Per fortuna c’è sempre l’eccezione: ad esempio, la mulattiera Domianaz-Travod (Châtillon) non ne vuol sapere di scomparire, e con un po’ di pazienza siamo riusciti a ripercorrerla. Abbiamo così indagato tutti i suoi segreti: perché è stata abbandonata, e attraverso quali eventi si degrada pian piano un sentiero lasciato a se stesso in mezzo alla boscaglia di roverella.

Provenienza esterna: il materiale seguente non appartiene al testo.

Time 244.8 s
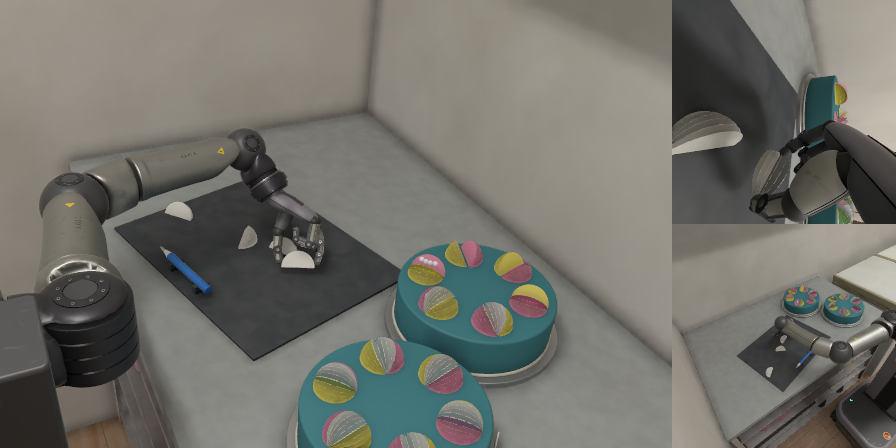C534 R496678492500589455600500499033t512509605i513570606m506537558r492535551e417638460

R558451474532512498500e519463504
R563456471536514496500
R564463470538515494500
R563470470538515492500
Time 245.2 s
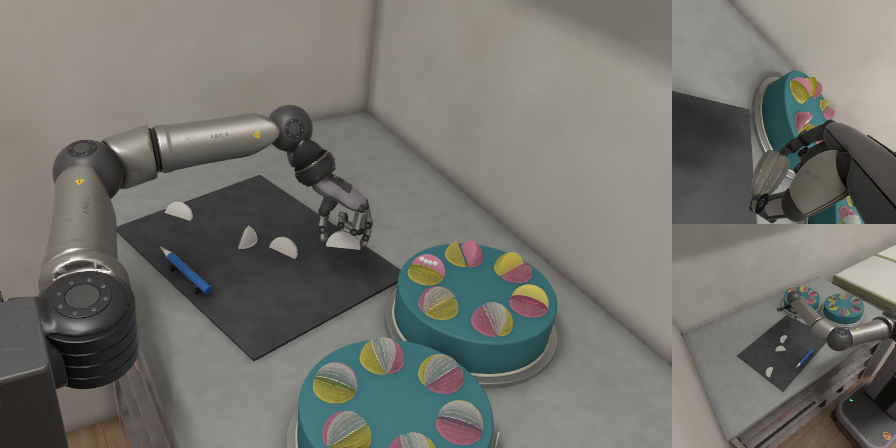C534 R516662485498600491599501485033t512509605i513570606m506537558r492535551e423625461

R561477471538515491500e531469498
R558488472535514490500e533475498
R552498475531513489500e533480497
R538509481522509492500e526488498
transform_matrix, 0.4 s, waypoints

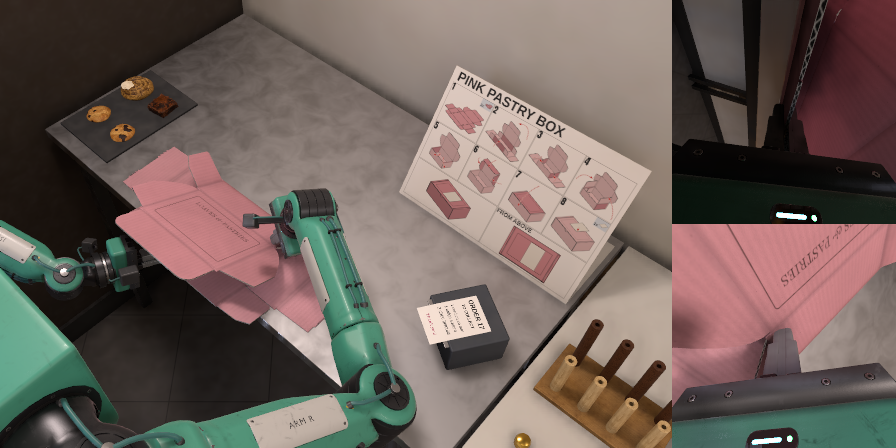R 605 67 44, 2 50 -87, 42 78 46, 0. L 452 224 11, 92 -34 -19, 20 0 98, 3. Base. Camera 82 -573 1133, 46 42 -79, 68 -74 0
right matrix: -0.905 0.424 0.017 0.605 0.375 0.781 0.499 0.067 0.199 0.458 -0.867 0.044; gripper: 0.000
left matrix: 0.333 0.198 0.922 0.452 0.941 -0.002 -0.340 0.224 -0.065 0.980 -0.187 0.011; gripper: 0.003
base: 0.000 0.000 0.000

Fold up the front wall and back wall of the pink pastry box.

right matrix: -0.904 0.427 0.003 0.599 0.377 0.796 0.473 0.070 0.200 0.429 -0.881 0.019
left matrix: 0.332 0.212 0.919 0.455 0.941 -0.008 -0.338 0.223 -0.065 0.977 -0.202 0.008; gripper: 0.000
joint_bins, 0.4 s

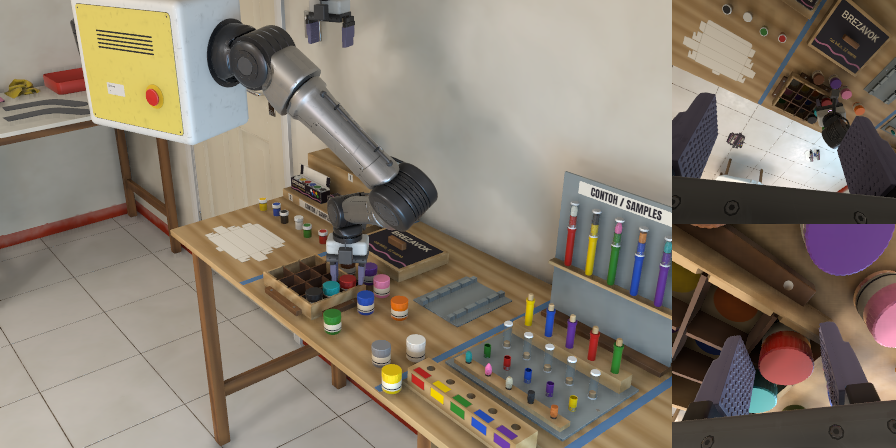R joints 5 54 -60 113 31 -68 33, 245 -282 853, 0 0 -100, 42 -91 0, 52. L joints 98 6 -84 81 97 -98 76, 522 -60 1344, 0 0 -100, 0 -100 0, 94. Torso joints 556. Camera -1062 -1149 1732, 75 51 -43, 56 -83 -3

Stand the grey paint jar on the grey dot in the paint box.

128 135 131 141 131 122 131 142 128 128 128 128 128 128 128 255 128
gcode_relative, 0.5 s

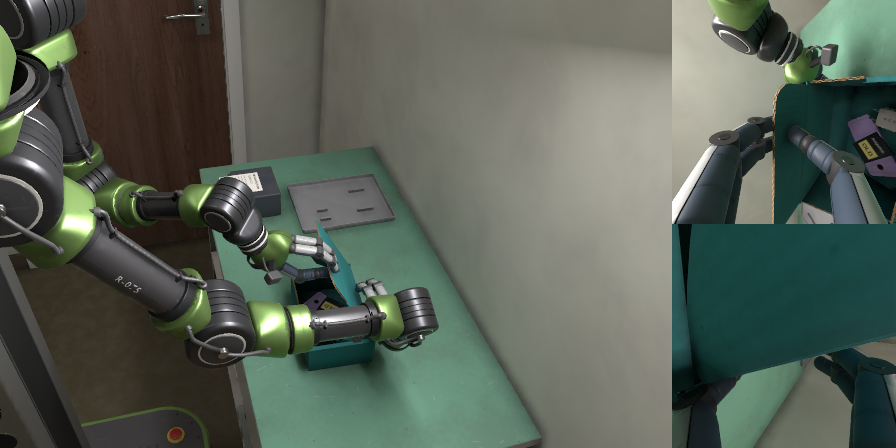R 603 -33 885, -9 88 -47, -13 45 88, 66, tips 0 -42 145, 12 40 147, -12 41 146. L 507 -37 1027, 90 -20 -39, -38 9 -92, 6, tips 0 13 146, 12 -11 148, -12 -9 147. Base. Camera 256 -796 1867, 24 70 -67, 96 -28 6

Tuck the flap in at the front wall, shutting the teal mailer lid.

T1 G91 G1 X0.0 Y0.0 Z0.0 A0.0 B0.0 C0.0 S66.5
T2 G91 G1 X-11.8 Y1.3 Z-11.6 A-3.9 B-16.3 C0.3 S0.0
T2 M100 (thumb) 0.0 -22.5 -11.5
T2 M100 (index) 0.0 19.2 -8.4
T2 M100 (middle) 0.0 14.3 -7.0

Rimane nel catasto dei sentieri, numerato e segnalato, il primo tratto del percorso, da Domianaz alla cascata del torrente di Fontanallaz, là dove si ammirano gli acrobatici archetti dell’antico Ru du Pan Perdu aggrappati miracolosamente alla roccia liscia e verticale. Ora il sentiero finisce lì, ma prima non era così.
Prima quando? Sicuramente l’interruzione risale alla costruzione della Strada della Collina che lì sotto la cascata fa un tornante. La parete a monte della strada è bella sgombra e quasi verticale; la mulattiera è stata troncata e sono apparse evidenze geologiche interessanti.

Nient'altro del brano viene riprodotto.